We will be hosting an event at NeurIPS on Dec 8 presenting the outcomes of the competition!
Event link: neurips.cc/virtual/2021/competition/22444.
6:00PM-6:25PM GMT: Talk by Andrew Gordon Wilson summarizing the results of the competition.
6:30PM-6:45PM GMT: Competition winner presentation by Thomas Möllenhoff.
6:45PM-7:00PM GMT: Competition winner presentation by Nikita Kotelevskii and Achille Thin.
7:00PM-7:15PM GMT: Competition winner presentation by Arnaud Delaunoy.
The competition is now officially over! Congratulations to our winners:
🥇 $3000 for team moellenh (Thomas Möllenhoff, Yuesong Shen, Gian Maria Marconi, Peter Nickl, Mohammad Emtiyaz Khan)
🥈🥈 $1000 for team nkotelevskii+achille.thin (Nikita Kotelevskii and Achille Thin)
🥈 $500 for team adelaunoy (Arnaud Delaunoy)
See full results here. We thank all the participants for the time and effort they put into the competition!

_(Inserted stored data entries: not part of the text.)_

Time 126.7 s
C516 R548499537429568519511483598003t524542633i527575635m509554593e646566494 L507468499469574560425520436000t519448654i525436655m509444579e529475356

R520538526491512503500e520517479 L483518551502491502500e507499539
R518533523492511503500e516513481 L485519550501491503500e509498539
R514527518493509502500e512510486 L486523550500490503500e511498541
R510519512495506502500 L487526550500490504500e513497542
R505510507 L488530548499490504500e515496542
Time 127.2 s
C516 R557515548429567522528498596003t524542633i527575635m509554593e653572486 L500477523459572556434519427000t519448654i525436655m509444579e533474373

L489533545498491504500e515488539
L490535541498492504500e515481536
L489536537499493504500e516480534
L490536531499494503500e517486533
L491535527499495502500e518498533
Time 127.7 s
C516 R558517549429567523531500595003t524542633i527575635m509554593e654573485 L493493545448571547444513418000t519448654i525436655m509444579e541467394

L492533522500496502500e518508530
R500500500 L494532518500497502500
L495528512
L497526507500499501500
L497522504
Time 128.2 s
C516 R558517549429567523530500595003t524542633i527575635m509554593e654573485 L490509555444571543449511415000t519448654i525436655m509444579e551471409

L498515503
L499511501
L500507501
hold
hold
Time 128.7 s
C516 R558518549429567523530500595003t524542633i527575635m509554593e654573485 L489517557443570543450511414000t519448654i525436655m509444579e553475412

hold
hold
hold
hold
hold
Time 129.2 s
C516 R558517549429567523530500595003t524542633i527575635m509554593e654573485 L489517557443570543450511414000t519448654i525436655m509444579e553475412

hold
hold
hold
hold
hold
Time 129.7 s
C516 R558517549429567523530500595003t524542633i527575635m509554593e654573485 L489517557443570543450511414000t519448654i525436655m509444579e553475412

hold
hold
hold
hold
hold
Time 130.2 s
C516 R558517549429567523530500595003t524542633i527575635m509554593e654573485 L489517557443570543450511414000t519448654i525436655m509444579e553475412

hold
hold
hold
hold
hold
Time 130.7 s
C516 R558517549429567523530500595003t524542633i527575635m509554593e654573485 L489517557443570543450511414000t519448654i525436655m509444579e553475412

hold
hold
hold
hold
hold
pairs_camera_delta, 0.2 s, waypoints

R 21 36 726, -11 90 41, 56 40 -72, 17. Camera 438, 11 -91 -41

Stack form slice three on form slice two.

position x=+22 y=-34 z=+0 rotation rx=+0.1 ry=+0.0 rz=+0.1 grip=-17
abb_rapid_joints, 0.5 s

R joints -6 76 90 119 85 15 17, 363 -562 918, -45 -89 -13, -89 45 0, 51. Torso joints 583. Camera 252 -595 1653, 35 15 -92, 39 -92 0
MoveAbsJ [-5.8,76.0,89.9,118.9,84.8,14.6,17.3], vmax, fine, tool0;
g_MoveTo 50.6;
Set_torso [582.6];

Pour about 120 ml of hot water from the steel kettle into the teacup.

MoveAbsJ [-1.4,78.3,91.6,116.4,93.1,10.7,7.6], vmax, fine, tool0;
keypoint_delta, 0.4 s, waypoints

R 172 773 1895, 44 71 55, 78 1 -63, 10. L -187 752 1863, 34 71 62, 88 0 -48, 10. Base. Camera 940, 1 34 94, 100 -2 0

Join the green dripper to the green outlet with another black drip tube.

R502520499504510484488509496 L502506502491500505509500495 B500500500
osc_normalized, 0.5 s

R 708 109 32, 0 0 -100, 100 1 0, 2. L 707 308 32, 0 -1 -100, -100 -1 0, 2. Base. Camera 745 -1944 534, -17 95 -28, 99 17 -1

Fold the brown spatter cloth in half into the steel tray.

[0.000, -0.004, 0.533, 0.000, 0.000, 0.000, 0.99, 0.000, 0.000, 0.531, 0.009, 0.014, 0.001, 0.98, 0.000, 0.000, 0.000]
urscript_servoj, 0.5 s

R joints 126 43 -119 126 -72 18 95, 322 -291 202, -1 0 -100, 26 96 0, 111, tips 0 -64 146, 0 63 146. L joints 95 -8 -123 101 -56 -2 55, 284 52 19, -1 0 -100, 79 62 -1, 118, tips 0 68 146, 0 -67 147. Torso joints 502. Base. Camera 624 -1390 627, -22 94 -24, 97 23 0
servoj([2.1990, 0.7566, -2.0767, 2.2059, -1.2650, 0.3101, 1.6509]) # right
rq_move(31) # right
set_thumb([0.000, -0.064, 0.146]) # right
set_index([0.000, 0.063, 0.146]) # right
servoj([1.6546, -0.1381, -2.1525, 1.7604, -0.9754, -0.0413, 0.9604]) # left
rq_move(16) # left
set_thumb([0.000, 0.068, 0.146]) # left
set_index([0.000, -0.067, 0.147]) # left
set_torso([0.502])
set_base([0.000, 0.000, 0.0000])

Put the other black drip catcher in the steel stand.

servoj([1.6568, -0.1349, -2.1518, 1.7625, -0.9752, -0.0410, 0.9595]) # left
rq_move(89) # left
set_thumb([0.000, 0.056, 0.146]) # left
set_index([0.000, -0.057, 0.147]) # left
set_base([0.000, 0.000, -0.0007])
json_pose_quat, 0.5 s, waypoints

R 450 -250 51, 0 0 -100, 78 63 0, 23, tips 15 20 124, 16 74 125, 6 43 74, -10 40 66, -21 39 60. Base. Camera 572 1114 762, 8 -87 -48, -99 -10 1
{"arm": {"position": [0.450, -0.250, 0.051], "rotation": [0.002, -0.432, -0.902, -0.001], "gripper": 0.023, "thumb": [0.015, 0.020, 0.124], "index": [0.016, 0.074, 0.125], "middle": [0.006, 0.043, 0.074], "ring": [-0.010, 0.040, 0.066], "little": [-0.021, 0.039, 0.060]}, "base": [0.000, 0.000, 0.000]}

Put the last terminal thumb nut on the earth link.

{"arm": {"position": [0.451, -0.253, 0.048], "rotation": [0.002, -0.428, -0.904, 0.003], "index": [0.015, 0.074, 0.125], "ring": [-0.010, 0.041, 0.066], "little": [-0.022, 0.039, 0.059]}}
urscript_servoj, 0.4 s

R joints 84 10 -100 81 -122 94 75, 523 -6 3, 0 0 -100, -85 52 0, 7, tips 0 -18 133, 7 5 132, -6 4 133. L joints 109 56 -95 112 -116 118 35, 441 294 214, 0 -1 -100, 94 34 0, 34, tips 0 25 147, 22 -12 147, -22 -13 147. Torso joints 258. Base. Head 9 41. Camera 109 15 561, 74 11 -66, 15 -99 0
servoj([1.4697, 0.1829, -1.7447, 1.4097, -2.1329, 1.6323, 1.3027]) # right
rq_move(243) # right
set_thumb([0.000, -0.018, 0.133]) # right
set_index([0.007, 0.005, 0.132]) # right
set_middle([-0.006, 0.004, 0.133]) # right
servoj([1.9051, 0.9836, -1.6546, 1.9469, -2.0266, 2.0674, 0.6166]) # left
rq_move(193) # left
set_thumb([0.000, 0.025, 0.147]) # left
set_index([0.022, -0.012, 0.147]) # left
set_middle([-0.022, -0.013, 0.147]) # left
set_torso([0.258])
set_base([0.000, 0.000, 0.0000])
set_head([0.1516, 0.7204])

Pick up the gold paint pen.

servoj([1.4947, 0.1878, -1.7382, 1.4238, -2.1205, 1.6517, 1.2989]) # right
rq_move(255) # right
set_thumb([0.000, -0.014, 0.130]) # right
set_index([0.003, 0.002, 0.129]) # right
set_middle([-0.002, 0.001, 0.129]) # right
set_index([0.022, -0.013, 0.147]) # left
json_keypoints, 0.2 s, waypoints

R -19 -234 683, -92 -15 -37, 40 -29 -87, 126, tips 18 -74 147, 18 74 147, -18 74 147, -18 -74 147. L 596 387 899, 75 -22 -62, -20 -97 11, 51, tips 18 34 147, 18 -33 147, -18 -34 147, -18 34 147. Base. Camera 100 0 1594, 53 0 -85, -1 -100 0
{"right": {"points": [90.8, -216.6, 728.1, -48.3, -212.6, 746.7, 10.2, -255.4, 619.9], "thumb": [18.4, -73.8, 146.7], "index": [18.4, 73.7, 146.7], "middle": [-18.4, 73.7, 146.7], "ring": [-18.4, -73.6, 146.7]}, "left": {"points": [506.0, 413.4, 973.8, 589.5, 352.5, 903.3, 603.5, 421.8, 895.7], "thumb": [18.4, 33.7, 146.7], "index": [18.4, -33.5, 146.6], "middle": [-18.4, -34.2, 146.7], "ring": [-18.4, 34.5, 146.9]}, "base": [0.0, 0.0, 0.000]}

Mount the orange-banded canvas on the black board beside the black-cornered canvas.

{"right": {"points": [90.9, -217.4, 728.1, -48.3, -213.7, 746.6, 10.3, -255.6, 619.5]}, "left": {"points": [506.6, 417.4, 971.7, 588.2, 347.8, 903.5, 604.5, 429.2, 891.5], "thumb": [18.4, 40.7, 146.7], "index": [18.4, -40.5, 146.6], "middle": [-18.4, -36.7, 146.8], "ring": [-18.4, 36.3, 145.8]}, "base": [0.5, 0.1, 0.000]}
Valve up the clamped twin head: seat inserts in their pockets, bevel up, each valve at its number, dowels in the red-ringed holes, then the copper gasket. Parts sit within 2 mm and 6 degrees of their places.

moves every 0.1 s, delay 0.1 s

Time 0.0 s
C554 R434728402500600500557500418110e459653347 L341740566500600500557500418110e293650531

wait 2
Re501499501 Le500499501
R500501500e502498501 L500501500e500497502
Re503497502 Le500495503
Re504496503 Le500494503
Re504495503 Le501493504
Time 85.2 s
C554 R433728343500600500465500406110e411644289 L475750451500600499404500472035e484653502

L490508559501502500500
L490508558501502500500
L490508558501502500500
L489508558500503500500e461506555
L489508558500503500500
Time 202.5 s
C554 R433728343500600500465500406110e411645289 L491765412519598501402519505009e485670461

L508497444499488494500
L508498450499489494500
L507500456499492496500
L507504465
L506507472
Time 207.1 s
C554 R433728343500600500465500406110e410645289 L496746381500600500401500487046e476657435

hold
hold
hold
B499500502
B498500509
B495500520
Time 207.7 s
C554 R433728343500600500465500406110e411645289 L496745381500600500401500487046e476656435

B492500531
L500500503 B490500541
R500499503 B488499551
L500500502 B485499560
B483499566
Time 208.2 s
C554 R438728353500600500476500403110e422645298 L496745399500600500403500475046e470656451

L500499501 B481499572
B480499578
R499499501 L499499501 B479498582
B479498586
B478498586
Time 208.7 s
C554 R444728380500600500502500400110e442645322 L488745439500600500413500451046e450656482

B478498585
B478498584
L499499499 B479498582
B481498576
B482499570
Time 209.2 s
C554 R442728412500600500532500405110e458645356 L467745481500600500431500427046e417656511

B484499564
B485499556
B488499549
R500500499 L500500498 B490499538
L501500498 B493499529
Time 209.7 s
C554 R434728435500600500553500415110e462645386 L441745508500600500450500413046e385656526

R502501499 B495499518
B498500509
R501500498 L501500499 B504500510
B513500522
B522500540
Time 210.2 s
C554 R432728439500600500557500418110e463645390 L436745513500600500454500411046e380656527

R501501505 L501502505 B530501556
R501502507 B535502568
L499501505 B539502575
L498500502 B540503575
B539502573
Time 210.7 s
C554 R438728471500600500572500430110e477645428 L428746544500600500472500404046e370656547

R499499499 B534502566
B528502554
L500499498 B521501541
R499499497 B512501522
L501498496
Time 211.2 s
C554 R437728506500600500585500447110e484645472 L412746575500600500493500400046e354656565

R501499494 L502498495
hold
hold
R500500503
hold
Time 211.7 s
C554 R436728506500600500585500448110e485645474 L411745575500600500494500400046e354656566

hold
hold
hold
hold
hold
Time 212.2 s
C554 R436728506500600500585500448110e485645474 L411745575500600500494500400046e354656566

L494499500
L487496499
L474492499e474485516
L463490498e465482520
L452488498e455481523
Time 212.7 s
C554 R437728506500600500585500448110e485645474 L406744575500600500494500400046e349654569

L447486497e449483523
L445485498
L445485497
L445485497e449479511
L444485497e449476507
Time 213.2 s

Description of the competition
Uncertainty representation is crucial to the safe and reliable deployment of deep learning. Bayesian methods provide a natural mechanism to represent epistemic uncertainty, leading to improved generalization and calibrated predictive distributions. Bayesian methods are particularly promising for deep neural networks, which can represent many different explanations to a given problem corresponding to different settings of parameters. While approximate inference procedures in Bayesian deep learning are improving in scalability and generalization performance, there has been no way of knowing, until now, whether these methods are working as intended, to provide ever more faithful representations of the Bayesian predictive distribution. In this competition we provide the first opportunity to measure the fidelity of approximate inference procedures in deep learning through comparison to Hamiltonian Monte Carlo (HMC). HMC is a highly efficient and well-studied Markov Chain Monte Carlo (MCMC) method that is guaranteed to asymptotically produce samples from the true posterior, but is prohibitively expensive in modern deep learning. To address this computational challenge, we have parallelized the computation over hundreds of tensor processing unit (TPU) devices.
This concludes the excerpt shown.